Articles | Volume 6, issue 3
https://doi.org/10.5194/amt-6-837-2013
https://doi.org/10.5194/amt-6-837-2013
Research article
 | 
27 Mar 2013
Research article |  | 27 Mar 2013

High accuracy measurements of dry mole fractions of carbon dioxide and methane in humid air

C. W. Rella, H. Chen, A. E. Andrews, A. Filges, C. Gerbig, J. Hatakka, A. Karion, N. L. Miles, S. J. Richardson, M. Steinbacher, C. Sweeney, B. Wastine, and C. Zellweger

Abstract. Traditional techniques for measuring the mole fractions of greenhouse gases in the well-mixed atmosphere have required dry sample gas streams (dew point < −25 °C) to achieve the inter-laboratory compatibility goals set forth by the Global Atmosphere Watch programme of the World Meteorological Organisation (WMO/GAW) for carbon dioxide (±0.1 ppm in the Northern Hemisphere and ±0.05 ppm in the Southern Hemisphere) and methane (±2 ppb). Drying the sample gas to low levels of water vapour can be expensive, time-consuming, and/or problematic, especially at remote sites where access is difficult. Recent advances in optical measurement techniques, in particular cavity ring down spectroscopy, have led to the development of greenhouse gas analysers capable of simultaneous measurements of carbon dioxide, methane and water vapour. Unlike many older technologies, which can suffer from significant uncorrected interference from water vapour, these instruments permit accurate and precise greenhouse gas measurements that can meet the WMO/GAW inter-laboratory compatibility goals (WMO, 2011a) without drying the sample gas. In this paper, we present laboratory methodology for empirically deriving the water vapour correction factors, and we summarise a series of in-situ validation experiments comparing the measurements in humid gas streams to well-characterised dry-gas measurements.

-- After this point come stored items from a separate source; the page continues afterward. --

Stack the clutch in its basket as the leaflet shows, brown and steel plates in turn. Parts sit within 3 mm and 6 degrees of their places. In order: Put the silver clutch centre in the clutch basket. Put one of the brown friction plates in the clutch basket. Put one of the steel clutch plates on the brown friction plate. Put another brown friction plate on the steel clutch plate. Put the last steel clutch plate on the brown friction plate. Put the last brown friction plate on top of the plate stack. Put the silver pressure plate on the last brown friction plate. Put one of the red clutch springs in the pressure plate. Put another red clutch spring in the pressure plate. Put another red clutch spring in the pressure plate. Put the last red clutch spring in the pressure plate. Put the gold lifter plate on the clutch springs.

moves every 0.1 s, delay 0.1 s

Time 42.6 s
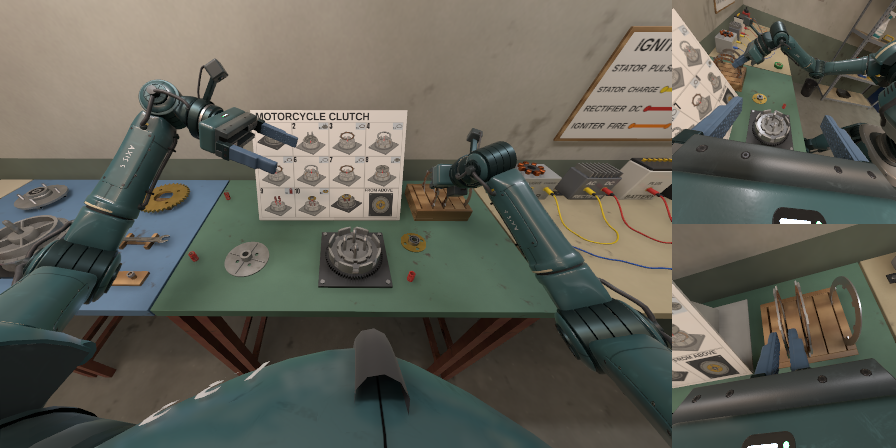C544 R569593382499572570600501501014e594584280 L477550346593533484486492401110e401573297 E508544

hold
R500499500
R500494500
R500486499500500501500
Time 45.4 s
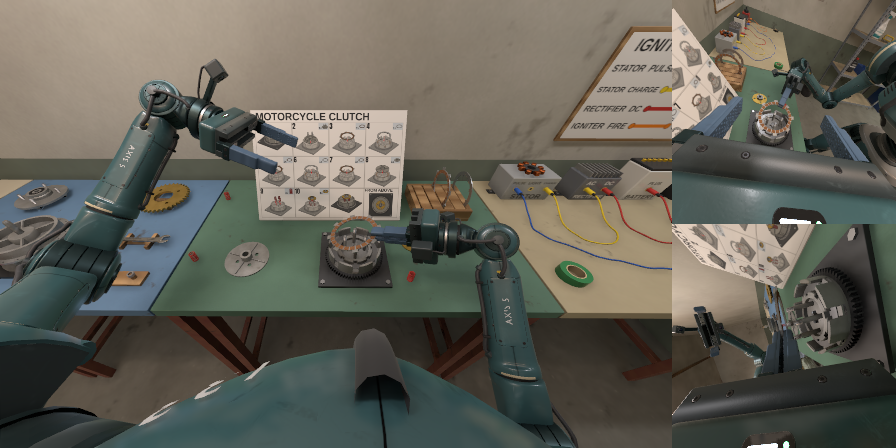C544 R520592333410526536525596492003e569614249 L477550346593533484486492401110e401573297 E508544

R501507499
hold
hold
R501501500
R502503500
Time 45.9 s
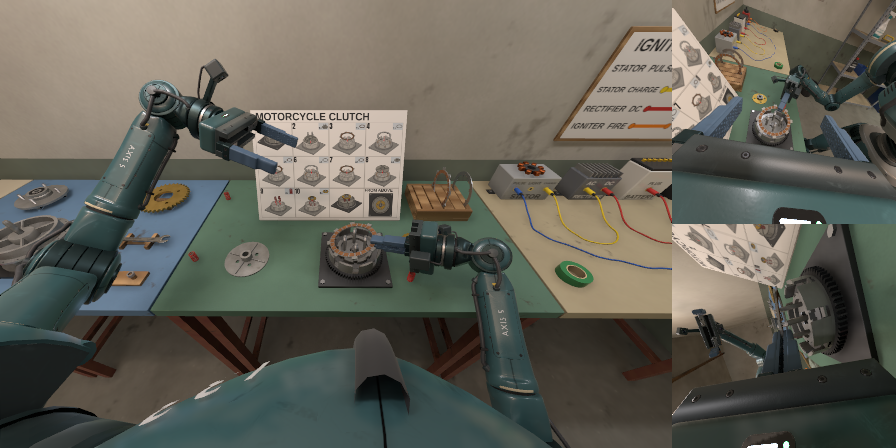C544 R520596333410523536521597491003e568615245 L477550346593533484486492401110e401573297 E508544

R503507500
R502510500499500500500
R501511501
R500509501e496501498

By using the manufacturer-supplied correction factors, the dry-mole fraction measurements have been demonstrated to be well within the GAW compatibility goals up to a water vapour concentration of at least 1%. By determining the correction factors for individual instruments once at the start of life, this water vapour concentration range can be extended to at least 2% over the life of the instrument, and if the correction factors are determined periodically over time, the evidence suggests that this range can be extended up to and even above 4% water vapour concentrations.